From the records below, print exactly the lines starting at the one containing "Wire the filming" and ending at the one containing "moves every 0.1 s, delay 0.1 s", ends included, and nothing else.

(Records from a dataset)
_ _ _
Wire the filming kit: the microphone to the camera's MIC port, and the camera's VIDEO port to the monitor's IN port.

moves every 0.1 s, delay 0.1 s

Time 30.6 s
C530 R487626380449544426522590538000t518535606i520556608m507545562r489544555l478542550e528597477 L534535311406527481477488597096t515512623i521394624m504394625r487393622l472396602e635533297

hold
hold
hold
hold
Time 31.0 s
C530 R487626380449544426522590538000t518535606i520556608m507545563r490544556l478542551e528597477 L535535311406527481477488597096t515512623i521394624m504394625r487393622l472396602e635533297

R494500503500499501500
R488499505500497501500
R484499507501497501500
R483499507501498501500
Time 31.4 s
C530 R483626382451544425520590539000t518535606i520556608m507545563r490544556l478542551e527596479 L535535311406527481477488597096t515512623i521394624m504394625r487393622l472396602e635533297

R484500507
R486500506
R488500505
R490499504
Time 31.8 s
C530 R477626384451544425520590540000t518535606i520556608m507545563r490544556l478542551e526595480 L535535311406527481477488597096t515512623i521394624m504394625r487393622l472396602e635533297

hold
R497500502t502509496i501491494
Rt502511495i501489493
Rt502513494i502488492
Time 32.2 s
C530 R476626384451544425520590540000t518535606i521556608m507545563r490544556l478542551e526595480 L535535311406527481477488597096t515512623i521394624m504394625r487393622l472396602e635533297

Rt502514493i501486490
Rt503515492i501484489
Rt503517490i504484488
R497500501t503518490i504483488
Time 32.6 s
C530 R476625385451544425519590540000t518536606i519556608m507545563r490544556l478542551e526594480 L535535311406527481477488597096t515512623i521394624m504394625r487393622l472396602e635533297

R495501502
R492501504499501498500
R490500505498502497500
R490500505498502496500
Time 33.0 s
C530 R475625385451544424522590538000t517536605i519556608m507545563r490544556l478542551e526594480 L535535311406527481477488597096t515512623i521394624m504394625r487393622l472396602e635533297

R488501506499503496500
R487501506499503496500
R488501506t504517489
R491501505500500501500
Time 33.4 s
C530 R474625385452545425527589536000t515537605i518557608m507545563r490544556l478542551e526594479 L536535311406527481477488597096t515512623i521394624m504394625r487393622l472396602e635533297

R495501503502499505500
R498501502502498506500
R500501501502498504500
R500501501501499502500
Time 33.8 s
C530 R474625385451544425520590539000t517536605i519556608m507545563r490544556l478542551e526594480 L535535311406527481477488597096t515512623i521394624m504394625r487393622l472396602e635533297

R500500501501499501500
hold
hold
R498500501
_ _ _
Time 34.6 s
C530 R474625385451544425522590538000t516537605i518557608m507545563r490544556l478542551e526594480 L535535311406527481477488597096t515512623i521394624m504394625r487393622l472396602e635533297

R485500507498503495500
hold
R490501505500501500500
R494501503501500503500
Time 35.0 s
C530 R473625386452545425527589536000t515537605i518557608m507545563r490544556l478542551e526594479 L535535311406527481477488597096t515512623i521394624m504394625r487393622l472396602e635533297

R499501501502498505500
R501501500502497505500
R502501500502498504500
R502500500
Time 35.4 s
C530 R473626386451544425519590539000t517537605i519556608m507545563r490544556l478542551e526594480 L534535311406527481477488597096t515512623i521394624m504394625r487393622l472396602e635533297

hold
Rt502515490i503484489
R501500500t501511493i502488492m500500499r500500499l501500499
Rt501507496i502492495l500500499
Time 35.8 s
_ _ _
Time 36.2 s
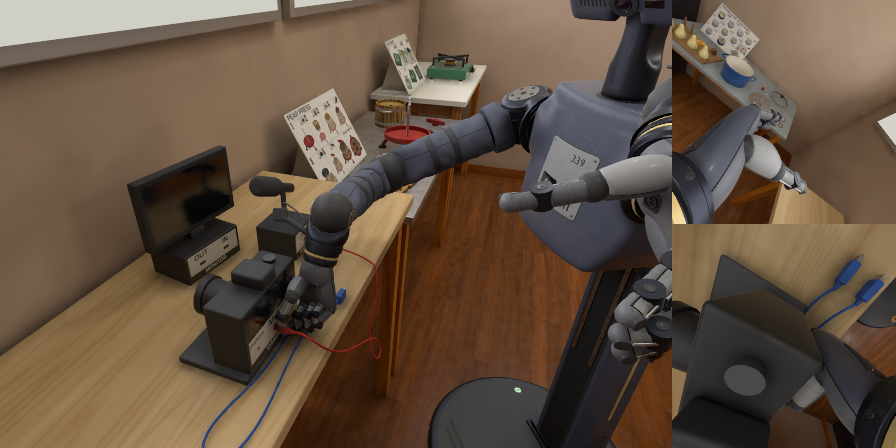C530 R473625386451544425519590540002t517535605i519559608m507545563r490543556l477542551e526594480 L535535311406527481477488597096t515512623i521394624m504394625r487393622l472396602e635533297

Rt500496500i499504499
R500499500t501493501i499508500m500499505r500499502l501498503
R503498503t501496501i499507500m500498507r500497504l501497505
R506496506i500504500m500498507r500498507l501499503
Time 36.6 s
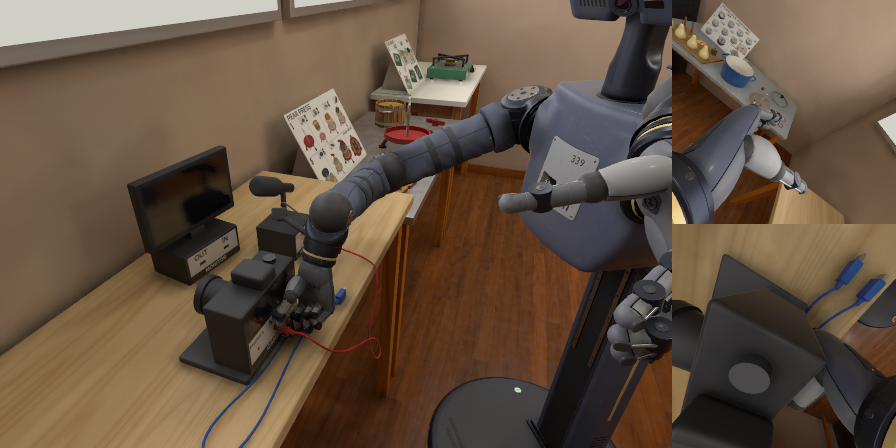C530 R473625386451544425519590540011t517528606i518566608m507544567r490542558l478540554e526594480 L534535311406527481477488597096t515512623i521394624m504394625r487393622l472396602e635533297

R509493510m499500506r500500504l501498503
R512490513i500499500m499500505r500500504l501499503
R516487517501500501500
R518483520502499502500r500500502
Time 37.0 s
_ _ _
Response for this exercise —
Wire the filming kit: the microphone to the camera's MIC port, and the camera's VIDEO port to the monitor's IN port.

moves every 0.1 s, delay 0.1 s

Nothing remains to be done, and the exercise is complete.